FLUE-CURED MARKET LIMPS TO A CLOSE


Bales of flue-cured on the floor of Old Belt Sales warehouse in Rural Hall, N.C., right after the last sale of the season on November 22.


Glad its all over: The flue-cured market came to what was for all practical purposes
the end of its season on November 22 when the Old Belt Warehouse in Rural Hall, 
N.C., held its last 2016 auction. Much of the offerings at that sale and the one
 held the week before was sunbaked and drew a low price. But until that late-season
slide, the price had held up pretty well, says  warehouse manager Dennis White. 
 "We averaged somewhere around $1.60 a pound, which was comparable to contract prices."
he says. He estimated the practical top at $1.80 a pound. His farmers seemed satisfied
at the auction performance as a whole.

The Piedmont got off to a terrible start when spring rains created what was in effect
an early crop and a late crop...and the early crop got much the better growing conditions.
"We wound up with 62 days of 95 degree plus temperatures, and that weighed very 
heavily on the later planted tobacco," says White. "The quality may have been as
 bad as 1977 or maybe worse."

Getting updated on good agricultural practices: GAP Connections (GAPC) farmer meetings
begin in early January.
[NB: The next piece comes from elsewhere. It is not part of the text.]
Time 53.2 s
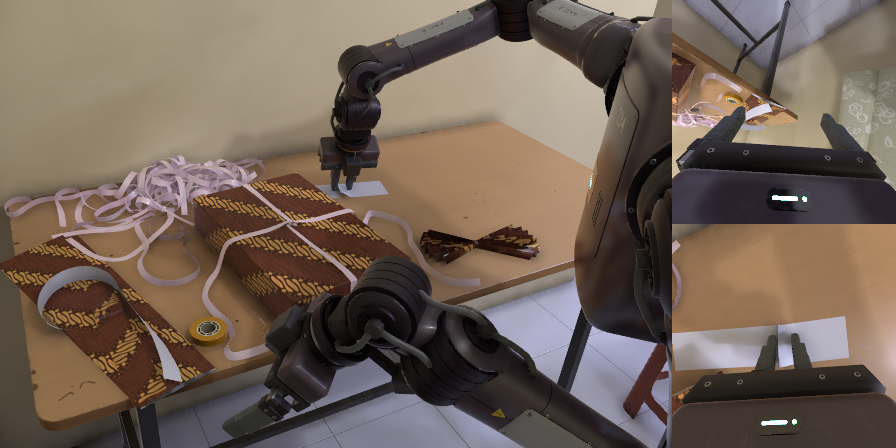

Some dates have already been set (see below). "The   meetings
will be conducted in cooperation with the state Extension programs, as local meetings
or as part of other regular events such as trade shows, association meetings and
 company meetings," says Paul Denton of the GAP staff. "Training will cover crop
 management, environmental management and labor management--specific to the needs
of growers in the area--with a short update on GAPC programs and activities."
Does "GAP Certified" mean anything? The phrase GAP Certified has appeared from time
to time since the training sessions first began, including advertising ap-pearing
in this publication. Auction warehouses used the phrase the first year to indicate
their full cooperation and especially their willingness to arrange GAP training 
for growers who didn't have access to meetings, so that they can obtain certification.
Editor's Note: As far as I know, this never happened. That phrase should be eliminated. As Denton tells TFN, "There currently is no label
of 'GAP Certified' for farms following GAP standards. Even for those growers who
 go through a third-party assessment, there is no score given and no designation
 of passing or failing by GAPC." Contracting companies can require grower participation
in the program and affirm that their growers attend training and complete an assessment
if chosen. "But they cannot accurately say that their growers are 'GAP certified'
through GAPC because there is no true certification system in place," said Denton.
A followup report on international tobacco control: Despite attempts to bring their
concerns before the current negotiations on the Framework Convention for Tobacco
 Control (FCTC) in India last month (see the November II 2016 issue of TFN), leaders
of   the International Tobacco Growers Association (ITGA) say they have had little
success. "In spite of our efforts to open a line of communication with the FCTC 
Secretariat and our willingness to cooperate and share our members' vast experience
ITGA has been denied participation or even an audience with the delegates or the
 FCTC Secretariat," says Daniel Green, c.e.o. of Burley Stabilization Corporation
in Springfield, Tn., and new president of ITGA. "We will keep you informed on this
issue."

Outlook bleak for burley and dark: GAPC's Denton says his sources in Kentucky are
"really" pessimistic about the yield and quality of this year's offerings. "One 
dark representative thinks the dark-fired crop could be off by half, and the burley
growers I've talked to report yields in the 1,500-pound range," he says. "There 
is some concern about high color due to dry curing conditions." But reports from
 Ohio and Pennsylvania are much more optimistic, he says.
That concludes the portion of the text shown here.